4. The method according to claims 1 or 2 wherein the element is a radome for airborne vehicles.
5. The method according to claim 1 wherein the membrane includes a backing strip and the backing strip is removed after the pattern is fixed in the emulsion on said membrane.
6. The method according to claim 4 wherein the pattern is a slot pattern for radiating energy from a radar antenna and receiving tracking signals.
7. The method according to claim 1 wherein a mask is formed that comprises a plurality of said membranes, each membrane being of a size to accommodate the curvature of the surface to which it is applied without destructive wrinkling.
The United States Government has rights in this invention, pursuant to contracts with the United States Government.
The invention relates generally to a method of forming electrical patterns in a surface having compound curvature and is particularly useful in forming patterns in radomes used in high speed aircraft for improving directional accuracy and integrity of radar signals.
Airborne vehicles such as high speed aircraft, for example, have their electrical equipment covered by a radome which provides mechanical protection for the equipment and is configured to complement the aerodynamic streamlining of the vehicle. Typically, the antenna system for transmitting and receiving RF energy is mounted in the radome and is actuated to provide mechanical or electronic scanning and rotating of azimuth and elevation angles relative to the vehicle axis. The radome is preferably made of a dielectric material.
One type of radome includes a slot pattern or array in a conductive material on the radome. The slot pattern is positioned and configured with respect to the antenna to match the antenna and maximize the accuracy and directional effect of the transmitted and received signals. This slot pattern must be clearly defined and precisely positioned to obtain the desired results.
The compound curvature resulting from the aerodynamic and electrical requirements of the radome provides a problem in the establishment of the slot array, particularly with slots of very small size. Conventional approaches either place the slot pattern in a flat surface or form the radome of metal with slots formed in the metal. A metal radome shell is thin and therefore difficult to make and handle. Such radome shells may be reinforced after forming with a thin sheet of dielectric material such as fiberglass cloth laminated with epoxy resin. Prior attempts to locate the slots on an arbitrary preformed curved surface have been unsuccessful.

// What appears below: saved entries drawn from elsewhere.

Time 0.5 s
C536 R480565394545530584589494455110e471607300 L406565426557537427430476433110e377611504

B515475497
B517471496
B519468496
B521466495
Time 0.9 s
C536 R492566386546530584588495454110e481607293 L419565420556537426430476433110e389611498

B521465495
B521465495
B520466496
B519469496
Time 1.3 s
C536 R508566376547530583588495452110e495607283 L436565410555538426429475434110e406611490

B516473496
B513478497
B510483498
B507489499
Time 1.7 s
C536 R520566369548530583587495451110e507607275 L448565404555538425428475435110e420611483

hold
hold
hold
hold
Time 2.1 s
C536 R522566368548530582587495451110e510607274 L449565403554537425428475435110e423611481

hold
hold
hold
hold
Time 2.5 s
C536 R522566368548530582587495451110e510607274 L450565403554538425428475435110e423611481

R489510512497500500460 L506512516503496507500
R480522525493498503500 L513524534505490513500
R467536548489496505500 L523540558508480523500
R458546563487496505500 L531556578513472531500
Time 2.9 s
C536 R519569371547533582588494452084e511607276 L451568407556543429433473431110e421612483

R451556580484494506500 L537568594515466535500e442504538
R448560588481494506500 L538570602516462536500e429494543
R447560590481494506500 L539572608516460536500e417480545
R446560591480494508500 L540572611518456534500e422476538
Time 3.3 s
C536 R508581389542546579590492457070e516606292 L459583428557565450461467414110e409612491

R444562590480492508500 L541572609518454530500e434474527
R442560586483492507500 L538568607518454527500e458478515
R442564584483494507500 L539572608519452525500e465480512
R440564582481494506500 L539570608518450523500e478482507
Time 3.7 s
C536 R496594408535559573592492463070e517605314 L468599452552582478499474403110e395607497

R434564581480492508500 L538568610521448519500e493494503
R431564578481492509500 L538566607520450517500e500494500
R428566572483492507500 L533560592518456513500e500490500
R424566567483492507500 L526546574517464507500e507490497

There are various ways to form radar slots on a flat surface such as masked spraying or laminating, for example. These techniques have not proven satisfactory with a surface having a compound curvature. Even a surface with a single curvature cannot be handled effectively with conventional techniques because it is necessary to provide well defined, complete, sharp patterns to obtain the proper electrical characteristics for the radar signal. This is particularly true with slots which are in the dimension range of millimeters.

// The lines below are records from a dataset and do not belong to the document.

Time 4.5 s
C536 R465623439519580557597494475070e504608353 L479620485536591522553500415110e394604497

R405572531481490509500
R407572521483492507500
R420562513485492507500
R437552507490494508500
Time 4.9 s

The method of the present invention overcomes the deficiencies of the prior art by photographically forming a pattern such as a radar antenna slot pattern on a photo mask, formed by a stripping film composed of a thin, flexible membrane with a photographic emulsion on it. The radome shell, formed of a dielectric material, is coated with a conductive metal and then with a photoresist. A water soluble adhesive is applied to the metallic surface. The radome surface with the photo mask in place on the adhesive is exposed to ultraviolet light and the slot pattern is established. The water soluble adhesive will not affect the subsequent developing process when the photoresist is developed and a portion of the metallic surface is etched away to form the slot pattern. The thin stripping film membrane permits the photo mask to conform to a compound curvature without destructive wrinkling. The method accurately and completely defines a sharp pattern such as a radar antenna slot pattern.
FIG. 1 is a side elevation view of a radome partly sectioned and showing a partial array of slots formed in the conductive surface of the radome.
FIG. 2 is an enlarged cross section of the photo mask demonstrating the steps of exposing the photo mask and developing it to form the slot pattern.
FIG. 3 is a similar cross section showing the step of removing the backing strip from the photo mask after the slot pattern has been established in the photo mask.
FIG. 4 is an enlarged view of the photo mask surface showing the slots formed in the photo mask.
FIG. 5 is a schematic view demonstrating the steps of coating the metal with a photoresist.
FIG. 6 is a schematic view and demonstrates the step of applying a water soluble adhesive to the photoresist on the radome surface.
FIG. 7 is a partial view of the radome demonstrating a photo mask set in place on the adhesive and the exposing of the photoresist to ultra violet light through the photo mask.
FIG. 8 is a partial view of a radome demonstrating the step of removing the photo mask, developing the photoresist, and etching away that portion of the metal which has not been fixed by the photoresist.
Referring to the drawings, a radome of the type used in high speed aircraft is shown at 10. The radome is formed of a dielectric material such as a suitable plastic 20, and is coated with a metal such as copper or aluminum 30. The radome 10 houses an antenna 40 which is mounted or gimbaled to sweep a desired pattern. An array of openings or slots 50 is formed in the metal coating 30 to provide the electrical characteristics of a resonant radome.
The slots 50 must be accurately located and clearly defined to pass the transmitted signal from the antenna and the received tracking signal. The method of the present invention permits the use of a preformed dielectric radome which is then coated with metal to provide a conductive surface.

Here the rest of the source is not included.